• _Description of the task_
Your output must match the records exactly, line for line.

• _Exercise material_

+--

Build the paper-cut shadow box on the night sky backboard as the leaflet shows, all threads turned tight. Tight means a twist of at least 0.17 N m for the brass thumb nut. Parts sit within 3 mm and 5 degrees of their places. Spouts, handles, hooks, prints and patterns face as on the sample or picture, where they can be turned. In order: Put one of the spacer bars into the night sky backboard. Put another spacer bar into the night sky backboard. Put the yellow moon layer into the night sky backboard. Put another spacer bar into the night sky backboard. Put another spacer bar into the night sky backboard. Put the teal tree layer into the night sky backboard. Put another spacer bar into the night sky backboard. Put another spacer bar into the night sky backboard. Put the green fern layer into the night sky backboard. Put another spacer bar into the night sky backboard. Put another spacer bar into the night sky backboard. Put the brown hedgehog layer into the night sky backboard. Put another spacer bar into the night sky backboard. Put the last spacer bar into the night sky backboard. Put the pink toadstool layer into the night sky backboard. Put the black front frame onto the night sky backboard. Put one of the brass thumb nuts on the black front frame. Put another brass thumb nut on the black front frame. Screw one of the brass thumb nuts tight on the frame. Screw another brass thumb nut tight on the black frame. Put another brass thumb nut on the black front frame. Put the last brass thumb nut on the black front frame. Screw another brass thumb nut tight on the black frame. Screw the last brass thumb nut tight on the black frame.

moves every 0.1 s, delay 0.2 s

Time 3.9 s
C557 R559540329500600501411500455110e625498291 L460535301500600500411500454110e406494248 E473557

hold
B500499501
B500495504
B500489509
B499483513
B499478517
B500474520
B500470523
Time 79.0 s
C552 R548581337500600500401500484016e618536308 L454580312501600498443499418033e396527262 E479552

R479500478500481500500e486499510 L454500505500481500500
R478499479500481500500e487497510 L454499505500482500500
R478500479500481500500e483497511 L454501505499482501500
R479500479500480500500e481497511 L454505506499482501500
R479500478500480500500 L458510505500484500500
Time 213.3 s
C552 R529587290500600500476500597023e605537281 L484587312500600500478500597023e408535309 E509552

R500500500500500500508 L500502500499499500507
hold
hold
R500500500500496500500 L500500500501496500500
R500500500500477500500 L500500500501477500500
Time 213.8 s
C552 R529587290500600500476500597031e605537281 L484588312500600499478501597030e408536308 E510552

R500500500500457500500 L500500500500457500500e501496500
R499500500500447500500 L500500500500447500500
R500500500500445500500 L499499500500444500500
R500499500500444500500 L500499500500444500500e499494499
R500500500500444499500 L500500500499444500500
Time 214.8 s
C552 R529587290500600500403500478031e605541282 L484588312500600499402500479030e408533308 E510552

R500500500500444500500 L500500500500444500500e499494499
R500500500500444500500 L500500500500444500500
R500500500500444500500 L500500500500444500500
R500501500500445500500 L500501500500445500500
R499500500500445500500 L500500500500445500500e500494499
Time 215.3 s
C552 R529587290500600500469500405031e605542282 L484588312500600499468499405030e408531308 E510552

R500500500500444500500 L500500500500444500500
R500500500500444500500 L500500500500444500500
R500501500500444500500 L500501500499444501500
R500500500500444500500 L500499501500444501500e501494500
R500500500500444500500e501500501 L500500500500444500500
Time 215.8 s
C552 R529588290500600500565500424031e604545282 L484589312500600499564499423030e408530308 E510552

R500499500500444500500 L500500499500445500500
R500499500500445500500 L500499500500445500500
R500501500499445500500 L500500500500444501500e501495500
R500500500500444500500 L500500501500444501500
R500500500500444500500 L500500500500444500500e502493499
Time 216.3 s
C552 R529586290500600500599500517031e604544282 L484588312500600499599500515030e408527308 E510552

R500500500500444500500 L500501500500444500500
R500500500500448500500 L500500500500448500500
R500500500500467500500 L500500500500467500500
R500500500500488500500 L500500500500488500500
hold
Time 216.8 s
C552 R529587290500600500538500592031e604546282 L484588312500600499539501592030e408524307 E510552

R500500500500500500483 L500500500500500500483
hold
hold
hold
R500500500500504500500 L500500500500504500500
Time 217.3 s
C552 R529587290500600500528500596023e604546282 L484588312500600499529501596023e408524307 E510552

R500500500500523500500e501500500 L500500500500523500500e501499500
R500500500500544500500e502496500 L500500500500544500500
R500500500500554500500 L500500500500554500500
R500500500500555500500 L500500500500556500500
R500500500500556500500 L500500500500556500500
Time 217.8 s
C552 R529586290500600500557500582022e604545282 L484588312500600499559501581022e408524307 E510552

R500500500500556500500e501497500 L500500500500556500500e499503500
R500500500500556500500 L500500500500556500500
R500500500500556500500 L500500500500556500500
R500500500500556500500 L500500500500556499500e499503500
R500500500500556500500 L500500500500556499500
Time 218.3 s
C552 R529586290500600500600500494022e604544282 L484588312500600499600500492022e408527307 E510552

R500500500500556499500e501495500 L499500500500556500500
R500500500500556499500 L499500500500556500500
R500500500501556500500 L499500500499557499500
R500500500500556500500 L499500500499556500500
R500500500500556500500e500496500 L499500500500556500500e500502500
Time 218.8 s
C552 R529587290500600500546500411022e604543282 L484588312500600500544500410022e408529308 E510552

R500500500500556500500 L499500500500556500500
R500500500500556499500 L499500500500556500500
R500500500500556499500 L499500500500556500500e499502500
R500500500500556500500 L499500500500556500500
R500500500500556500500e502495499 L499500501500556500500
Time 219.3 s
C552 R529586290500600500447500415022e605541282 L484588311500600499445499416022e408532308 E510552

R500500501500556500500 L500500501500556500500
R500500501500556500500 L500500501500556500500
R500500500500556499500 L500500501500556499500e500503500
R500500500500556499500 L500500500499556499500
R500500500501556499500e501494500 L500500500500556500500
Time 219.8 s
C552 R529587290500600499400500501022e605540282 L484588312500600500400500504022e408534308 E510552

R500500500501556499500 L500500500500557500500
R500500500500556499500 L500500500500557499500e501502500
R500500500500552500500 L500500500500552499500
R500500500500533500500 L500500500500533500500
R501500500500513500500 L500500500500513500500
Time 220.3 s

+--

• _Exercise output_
Build the paper-cut shadow box on the night sky backboard as the leaflet shows, all threads turned tight. Tight means a twist of at least 0.17 N m for the brass thumb nut. Parts sit within 3 mm and 5 degrees of their places. Spouts, handles, hooks, prints and patterns face as on the sample or picture, where they can be turned. In order: Put one of the spacer bars into the night sky backboard. Put another spacer bar into the night sky backboard. Put the yellow moon layer into the night sky backboard. Put another spacer bar into the night sky backboard. Put another spacer bar into the night sky backboard. Put the teal tree layer into the night sky backboard. Put another spacer bar into the night sky backboard. Put another spacer bar into the night sky backboard. Put the green fern layer into the night sky backboard. Put another spacer bar into the night sky backboard. Put another spacer bar into the night sky backboard. Put the brown hedgehog layer into the night sky backboard. Put another spacer bar into the night sky backboard. Put the last spacer bar into the night sky backboard. Put the pink toadstool layer into the night sky backboard. Put the black front frame onto the night sky backboard. Put one of the brass thumb nuts on the black front frame. Put another brass thumb nut on the black front frame. Screw one of the brass thumb nuts tight on the frame. Screw another brass thumb nut tight on the black frame. Put another brass thumb nut on the black front frame. Put the last brass thumb nut on the black front frame. Screw another brass thumb nut tight on the black frame. Screw the last brass thumb nut tight on the black frame.

moves every 0.1 s, delay 0.2 s

Time 3.9 s
C557 R559540329500600501411500455110e625498291 L460535301500600500411500454110e406494248 E473557

hold
B500499501
B500495504
B500489509
B499483513
B499478517
B500474520
B500470523
Time 79.0 s
C552 R548581337500600500401500484016e618536308 L454580312501600498443499418033e396527262 E479552

R479500478500481500500e486499510 L454500505500481500500
R478499479500481500500e487497510 L454499505500482500500
R478500479500481500500e483497511 L454501505499482501500
R479500479500480500500e481497511 L454505506499482501500
R479500478500480500500 L458510505500484500500
Time 213.3 s
C552 R529587290500600500476500597023e605537281 L484587312500600500478500597023e408535309 E509552

R500500500500500500508 L500502500499499500507
hold
hold
R500500500500496500500 L500500500501496500500
R500500500500477500500 L500500500501477500500
Time 213.8 s
C552 R529587290500600500476500597031e605537281 L484588312500600499478501597030e408536308 E510552

R500500500500457500500 L500500500500457500500e501496500
R499500500500447500500 L500500500500447500500
R500500500500445500500 L499499500500444500500
R500499500500444500500 L500499500500444500500e499494499
R500500500500444499500 L500500500499444500500
Time 214.8 s
C552 R529587290500600500403500478031e605541282 L484588312500600499402500479030e408533308 E510552

R500500500500444500500 L500500500500444500500e499494499
R500500500500444500500 L500500500500444500500
R500500500500444500500 L500500500500444500500
R500501500500445500500 L500501500500445500500
R499500500500445500500 L500500500500445500500e500494499
Time 215.3 s
C552 R529587290500600500469500405031e605542282 L484588312500600499468499405030e408531308 E510552

R500500500500444500500 L500500500500444500500
R500500500500444500500 L500500500500444500500
R500501500500444500500 L500501500499444501500
R500500500500444500500 L500499501500444501500e501494500
R500500500500444500500e501500501 L500500500500444500500
Time 215.8 s
C552 R529588290500600500565500424031e604545282 L484589312500600499564499423030e408530308 E510552

R500499500500444500500 L500500499500445500500
R500499500500445500500 L500499500500445500500
R500501500499445500500 L500500500500444501500e501495500
R500500500500444500500 L500500501500444501500
R500500500500444500500 L500500500500444500500e502493499
Time 216.3 s
C552 R529586290500600500599500517031e604544282 L484588312500600499599500515030e408527308 E510552

R500500500500444500500 L500501500500444500500
R500500500500448500500 L500500500500448500500
R500500500500467500500 L500500500500467500500
R500500500500488500500 L500500500500488500500
hold
Time 216.8 s
C552 R529587290500600500538500592031e604546282 L484588312500600499539501592030e408524307 E510552

R500500500500500500483 L500500500500500500483
hold
hold
hold
R500500500500504500500 L500500500500504500500
Time 217.3 s
C552 R529587290500600500528500596023e604546282 L484588312500600499529501596023e408524307 E510552

R500500500500523500500e501500500 L500500500500523500500e501499500
R500500500500544500500e502496500 L500500500500544500500
R500500500500554500500 L500500500500554500500
R500500500500555500500 L500500500500556500500
R500500500500556500500 L500500500500556500500
Time 217.8 s
C552 R529586290500600500557500582022e604545282 L484588312500600499559501581022e408524307 E510552

R500500500500556500500e501497500 L500500500500556500500e499503500
R500500500500556500500 L500500500500556500500
R500500500500556500500 L500500500500556500500
R500500500500556500500 L500500500500556499500e499503500
R500500500500556500500 L500500500500556499500
Time 218.3 s
C552 R529586290500600500600500494022e604544282 L484588312500600499600500492022e408527307 E510552

R500500500500556499500e501495500 L499500500500556500500
R500500500500556499500 L499500500500556500500
R500500500501556500500 L499500500499557499500
R500500500500556500500 L499500500499556500500
R500500500500556500500e500496500 L499500500500556500500e500502500
Time 218.8 s
C552 R529587290500600500546500411022e604543282 L484588312500600500544500410022e408529308 E510552

R500500500500556500500 L499500500500556500500
R500500500500556499500 L499500500500556500500
R500500500500556499500 L499500500500556500500e499502500
R500500500500556500500 L499500500500556500500
R500500500500556500500e502495499 L499500501500556500500
Time 219.3 s
C552 R529586290500600500447500415022e605541282 L484588311500600499445499416022e408532308 E510552

R500500501500556500500 L500500501500556500500
R500500501500556500500 L500500501500556500500
R500500500500556499500 L500500501500556499500e500503500
R500500500500556499500 L500500500499556499500
R500500500501556499500e501494500 L500500500500556500500
Time 219.8 s
C552 R529587290500600499400500501022e605540282 L484588312500600500400500504022e408534308 E510552

R500500500501556499500 L500500500500557500500
R500500500500556499500 L500500500500557499500e501502500
R500500500500552500500 L500500500500552499500
R500500500500533500500 L500500500500533500500
R501500500500513500500 L500500500500513500500
Time 220.3 s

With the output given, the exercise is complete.